修改/etc/init.d/nagios启动文件,使其检测时显示详细内容。

    vim /etc/init.d/nagios +178
    checkconfig)
                    printf "Running configuration check..."
                   $NagiosBin -v $NagiosCfgFile > /dev/null 2>&1
                    if [ $? -eq 0 ]; then
                            echo " OK."
                    else
                            echo " CONFIG ERROR!  Check your Nagios     configuration."
                            exit 1
                    fi

例如:
我们将command.cfg定义的check_nrpe命令注释掉:
[iyunv@chboc objects]# tail -4 commands.cfg
#define command{
#        command_name    check_nrpe
#        command_line    $USER1$/check_nrpe -H $HOSTADDRESS$ -c $ARG1$
#        }
进行检测:
[iyunv@chboc objects]# /etc/init.d/nagios checkconfig
Running configuration check...
Nagios Core 3.5.1
Copyright (c) 2009-2011 Nagios Core Development Team and Community Contributors
Copyright (c) 1999-2009 Ethan Galstad
Last Modified: 08-30-2013
License: GPL

Website: http://www.nagios.org
Reading configuration data...
   Read main config file okay...
Processing object config file '/usr/local/nagios/etc/objects/commands.cfg'...
Processing object config file '/usr/local/nagios/etc/objects/contacts.cfg'...
Processing object config file '/usr/local/nagios/etc/objects/timeperiods.cfg'...
Processing object config file '/usr/local/nagios/etc/objects/templates.cfg'...
Processing object config file '/usr/local/nagios/etc/objects/services.cfg'...
Processing object config file '/usr/local/nagios/etc/objects/hosts.cfg'...
Processing object config directory '/usr/local/nagios/etc/services'...
Processing object config file '/usr/local/nagios/etc/services/web.cfg'...
   Read object config files okay...

Running pre-flight check on configuration data...

Checking services...
Error: Service check command 'check_nrpe' specified in service 'Disk Partition' for host 'lnmp' not defined anywhere!
Error: Service check command 'check_nrpe' specified in service 'blog_port_80_beidong' for host 'lnmp' not defined anywhere!
Error: Service check command 'check_nrpe' specified in service 'iostat' for host 'lnmp' not defined anywhere!
Error: Service check command 'check_nrpe' specified in service 'load' for host 'lnmp' not defined anywhere!
Error: Service check command 'check_nrpe' specified in service 'mem' for host 'lnmp' not defined anywhere!
Error: Service check command 'check_nrpe' specified in service 'swap' for host 'lnmp' not defined anywhere!
        Checked 9 services.
Checking hosts...
Warning: Host 'lamp' has no services associated with it!
        Checked 2 hosts.
Checking host groups...
        Checked 1 host groups.
Checking service groups...
        Checked 0 service groups.
Checking contacts...
        Checked 1 contacts.
Checking contact groups...
        Checked 1 contact groups.
Checking service escalations...
        Checked 0 service escalations.
Checking service dependencies...
        Checked 0 service dependencies.
Checking host escalations...
        Checked 0 host escalations.
Checking host dependencies...
        Checked 0 host dependencies.
Checking commands...
        Checked 24 commands.
Checking time periods...
        Checked 5 time periods.
Checking for circular paths between hosts...
Checking for circular host and service dependencies...
Checking global event handlers...
Checking obsessive compulsive processor commands...
Checking misc settings...

Total Warnings: 1
Total Errors:   6

***> One or more problems was encountered while running the pre-flight check...

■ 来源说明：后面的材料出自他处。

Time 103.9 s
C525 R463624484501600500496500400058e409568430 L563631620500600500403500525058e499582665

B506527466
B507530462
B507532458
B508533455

     Check your configuration file(s) to ensure that they contain valid
     directives and data defintions.  If you are upgrading from a previous
     version of Nagios, you should be aware that some variables/definitions
     may have been removed or modified in this version.  Make sure to read
     the HTML documentation regarding the config files, as well as the
     'Whats New' section to find out what has changed.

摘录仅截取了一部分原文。